Worries over trade had stock investors on the run Thursday. The Dow Jones Industrial Average (^DJI -1.27%) and the S&P 500 (^GSPC -0.89%) closed near their lows for the day with large losses.

Today's stock market

Index Percentage Change Point Change
Dow (2.93%) (724.42)
S&P 500 (2.52%) (68.24)

Data source: Yahoo! Finance.

The sole bright spot in the market was the utility sector, as bonds rallied in a flight to safety. The Utilities Select SPDR ETF (XLU 0.21%) rose 0.4%. The drop in long-term interest rates pummeled the financial sector, with the SPDR S&P Bank ETF (KBE -1.57%) slumping 3.7%.

As for individual stocks, Guess? (GES -1.23%) reported strong holiday sales and AbbVie (ABBV -0.24%) announced disappointing results from a trial of an important pipeline drug.

Falling stock chart superimposed over digital map of the world

Image source: Getty Images.

Guess? trounces sales and profit forecasts

Premium jeans retailer Guess? reported sales in its holiday quarter that blew away analyst expectations and the stock soared 28.3%. Sales increased 17.5% to $792 million, while analysts were expecting $756 million. Adjusted earnings per share rose 44% to $0.62, compared with the consensus forecast of $0.54. 

The company continued to see weakness in its sales in the Americas, but strong growth in Europe and Asia more than compensated. Sales in Americas retail fell 7.2% in constant currency with a decline in comparable sales of 5%, while wholesale grew 0.9%. But Europe sales increased 24.1% in constant currency, and Asian sales boomed 33.1%. Gross margin improved 210 basis points from the period last year to 37.2%. Looking forward, the company forecast EPS for the current year to be $0.86 to $0.98, significantly above the $0.85 analysts have been expecting.

"I am pleased to report that the overall results of the fourth quarter finished above the high-end of our expectations, with higher sales, higher adjusted operating profit and higher adjusted earnings per share, said CEO Victor Herrero in the press release. 

Investors applauded those results and the outlook for the year.

AbbVie sinks on weak cancer trial results

Shares of pharma giant AbbVie plummeted 12.8% after the company announced disappointing results from a cancer drug trial and stated that it will not seek accelerated approval of the drug, meaning that AbbVie will likely not see revenue from it in 2018, as previously expected.

The trial was a phase 2 test of rovalpituzumab tesirine, or Rova-T, in patients with relapsed/refractory small cell lung cancer that have already had two prior lines of treatment and whose tumors express high levels of a protein called DLL3. Twenty-nine percent of the patients in the study experienced tumor shrinkage, with an objective response rate -- meaning the proportion of patients with a confirmed response at least four weeks after the initial determination -- of only 16%. The median overall survival was 5.6 months. The numbers were weak enough for AbbVie to abandon plans for accelerated approval.

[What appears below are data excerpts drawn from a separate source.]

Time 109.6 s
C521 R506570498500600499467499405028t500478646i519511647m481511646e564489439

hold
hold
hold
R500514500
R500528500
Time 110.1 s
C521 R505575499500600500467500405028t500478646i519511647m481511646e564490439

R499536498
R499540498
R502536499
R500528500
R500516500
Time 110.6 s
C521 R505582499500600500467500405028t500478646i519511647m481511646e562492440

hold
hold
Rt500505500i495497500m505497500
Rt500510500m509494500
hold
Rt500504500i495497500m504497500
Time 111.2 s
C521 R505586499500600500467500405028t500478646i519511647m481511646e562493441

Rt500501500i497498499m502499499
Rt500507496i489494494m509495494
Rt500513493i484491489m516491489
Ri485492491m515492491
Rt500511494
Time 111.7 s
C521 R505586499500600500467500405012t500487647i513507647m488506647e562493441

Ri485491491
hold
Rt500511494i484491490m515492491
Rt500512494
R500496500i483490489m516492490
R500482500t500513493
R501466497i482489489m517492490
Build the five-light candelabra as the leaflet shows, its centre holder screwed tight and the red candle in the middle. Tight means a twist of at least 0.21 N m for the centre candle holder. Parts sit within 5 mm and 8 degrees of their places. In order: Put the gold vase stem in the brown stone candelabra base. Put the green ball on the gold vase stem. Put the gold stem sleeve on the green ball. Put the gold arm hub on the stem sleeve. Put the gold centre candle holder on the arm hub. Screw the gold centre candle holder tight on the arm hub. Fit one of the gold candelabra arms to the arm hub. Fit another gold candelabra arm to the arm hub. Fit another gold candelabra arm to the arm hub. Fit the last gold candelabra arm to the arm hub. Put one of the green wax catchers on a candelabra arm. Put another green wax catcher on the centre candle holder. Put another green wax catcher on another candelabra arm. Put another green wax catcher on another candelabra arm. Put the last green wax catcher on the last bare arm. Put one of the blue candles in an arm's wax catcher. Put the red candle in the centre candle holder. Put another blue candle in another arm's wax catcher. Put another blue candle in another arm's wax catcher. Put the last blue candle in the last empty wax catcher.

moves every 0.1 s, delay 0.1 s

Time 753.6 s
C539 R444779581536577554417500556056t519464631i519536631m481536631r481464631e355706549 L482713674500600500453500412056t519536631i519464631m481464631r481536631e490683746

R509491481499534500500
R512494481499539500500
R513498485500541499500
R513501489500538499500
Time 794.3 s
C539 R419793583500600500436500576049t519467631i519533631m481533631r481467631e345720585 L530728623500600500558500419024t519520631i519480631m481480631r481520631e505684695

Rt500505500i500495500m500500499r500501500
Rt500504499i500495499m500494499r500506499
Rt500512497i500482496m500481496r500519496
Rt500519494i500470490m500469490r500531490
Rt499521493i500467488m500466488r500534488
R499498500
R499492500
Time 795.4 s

AbbVie has made a big bet on the platform that produced this drug, which targets cancer stem cells, a small subset of cancer cells that fuel the growth and spread of tumors. The drug came to AbbVie following its pricey $9.8 billion 2016 purchase of Stemcentryx, and the company has had high expectations for Rova-T despite some skepticism by observers and a low response rate in a phase 1 trial. AbbVie has said it thinks Rova-T could have the potential for $5 billion in peak revenue, and could be used to fight a wide variety of cancers, including metastatic melanoma and glioblastoma multiforme, as well as some prostate, pancreatic and colorectal cancers. Rova-T is in two other phase 3 studies for lung cancer, so this trial is not the death knell for the drug, but the setback is significant, and investors reacted accordingly.